Docstring Coverage	✅ Passed	Docstring coverage is 100.00% which is sufficient. The required threshold is 80.00%.

_{✏️ Tip: You can configure your own custom pre-merge checks in the settings.}

Thanks for using CodeRabbit! It's free for OSS, and your support helps us grow. If you like it, consider giving us a shout-out.

❤️ Share

_{Comment @coderabbitai help to get the list of available commands and usage tips.}

graycyrus

Clean, well-structured PR — good test coverage across all four prompt surfaces, sensible defaults (None = no change), and the control-character stripping in normalize_output_language is a nice defensive touch.

One minor observation below on the locale mapping table; everything else looks solid.

Signed-off-by: sunilkumarvalmiki <g.sunilkumarvalmiki@gmail.com>

coderabbitai

🧹 Nitpick comments (3)

src/openhuman/memory/tree/score/extract/llm_tests.rs (1)
21-28: 💤 Low value

Consider asserting threading, not directive wording.

This test duplicates assertions that live with the output_language_directive helper itself (e.g., the Simplified Chinese mapping and the Keep JSON keys / importance_reason phrasing). Any future rewording of the directive will break this test even though the extractor's contract — "prepend the directive when configured" — is intact.

Consider checking that the prompt starts with (or contains) the directive returned by the helper, leaving the wording assertions to the helper's own tests:
♻️ Suggested refactor
 #[test]
 fn build_system_prompt_includes_output_language_directive() {
-    let p = build_system_prompt(true, Some("zh-CN"));
-    assert!(p.contains("Simplified Chinese"));
-    assert!(p.contains("Keep JSON keys"));
-    assert!(p.contains("\"importance_reason\""));
+    let directive = crate::openhuman::config::output_language_directive(Some("zh-CN"))
+        .expect("zh-CN should produce a directive");
+    let p = build_system_prompt(true, Some("zh-CN"));
+    assert!(p.contains(&directive), "prompt should embed the language directive");
+    // The directive must appear before the extractor's role description so
+    // the model reads it first.
+    let directive_pos = p.find(&directive).unwrap();
+    let role_pos = p.find("You are a named-entity extractor").unwrap();
+    assert!(directive_pos < role_pos);
 }
🤖 Prompt for AI Agents
Verify each finding against current code. Fix only still-valid issues, skip the
rest with a brief reason, keep changes minimal, and validate.

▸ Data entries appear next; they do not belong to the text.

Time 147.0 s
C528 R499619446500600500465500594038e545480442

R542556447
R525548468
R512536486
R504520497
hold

In `@src/openhuman/memory/tree/score/extract/llm_tests.rs` around lines 21 - 28,
The test build_system_prompt_includes_output_language_directive should assert
that build_system_prompt(true, Some("zh-CN")) contains (or starts with) the
exact directive produced by the existing helper output_language_directive(true,
Some("zh-CN")) rather than duplicating its wording; update the assertions to
call output_language_directive and check containment (e.g.,
assert!(p.contains(&output_language_directive(true, Some("zh-CN"))))) so the
test verifies that the directive is prepended without coupling to its text.
src/openhuman/memory/tree/tree_source/summariser/llm.rs (2)
315-320: 💤 Low value

Minor formatting glitch when output_language is set in plain-text mode.

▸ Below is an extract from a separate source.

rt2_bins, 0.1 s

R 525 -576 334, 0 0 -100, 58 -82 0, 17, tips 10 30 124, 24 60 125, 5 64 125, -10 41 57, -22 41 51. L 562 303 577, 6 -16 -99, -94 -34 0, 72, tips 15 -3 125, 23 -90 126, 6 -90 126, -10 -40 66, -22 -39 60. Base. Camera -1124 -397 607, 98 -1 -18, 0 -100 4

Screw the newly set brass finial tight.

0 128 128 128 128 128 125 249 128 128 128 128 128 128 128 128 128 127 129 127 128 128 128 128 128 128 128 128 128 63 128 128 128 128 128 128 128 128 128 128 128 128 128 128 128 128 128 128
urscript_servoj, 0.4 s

In the non-structured path, language_directive is appended as \n\n{directive} and then immediately followed by a space + No commentary, no preamble... on the same line. When a directive is present this yields:
...Return the summary text first.

<directive text> No commentary, no preamble, no headings, ...
i.e. the trailing constraints run onto the same line as the directive. It's still readable, but a \n\n separator (matching the structured branch on line 323) would keep the prompt shape consistent and easier to grep.
✏️ Suggested tweak
     if !structured_facets {
         return format!(
-            "{base}{language_directive} No commentary, no preamble, no headings, \
-             no markdown wrappers, no JSON — just the prose summary."
+            "{base}{language_directive}\n\n\
+             No commentary, no preamble, no headings, no markdown wrappers, \
+             no JSON — just the prose summary."
         );
     }
🤖 Prompt for AI Agents
Verify each finding against current code. Fix only still-valid issues, skip the
rest with a brief reason, keep changes minimal, and validate.

In `@src/openhuman/memory/tree/tree_source/summariser/llm.rs` around lines 315 -
320, The non-structured return builds the prompt by concatenating base and
language_directive then immediately appending the constraint text, causing the
directive and constraints to share a line; update the format string in the
non-structured branch (the block using structured_facets and language_directive)
to insert a "\n\n" after {language_directive} (i.e.
"{base}{language_directive}\n\nNo commentary, no preamble, no headings, no
markdown wrappers, no JSON — just the prose summary.") so it matches the
structured branch's spacing.
513-519: ⚡ Quick win

Consider also covering the non-structured + language path.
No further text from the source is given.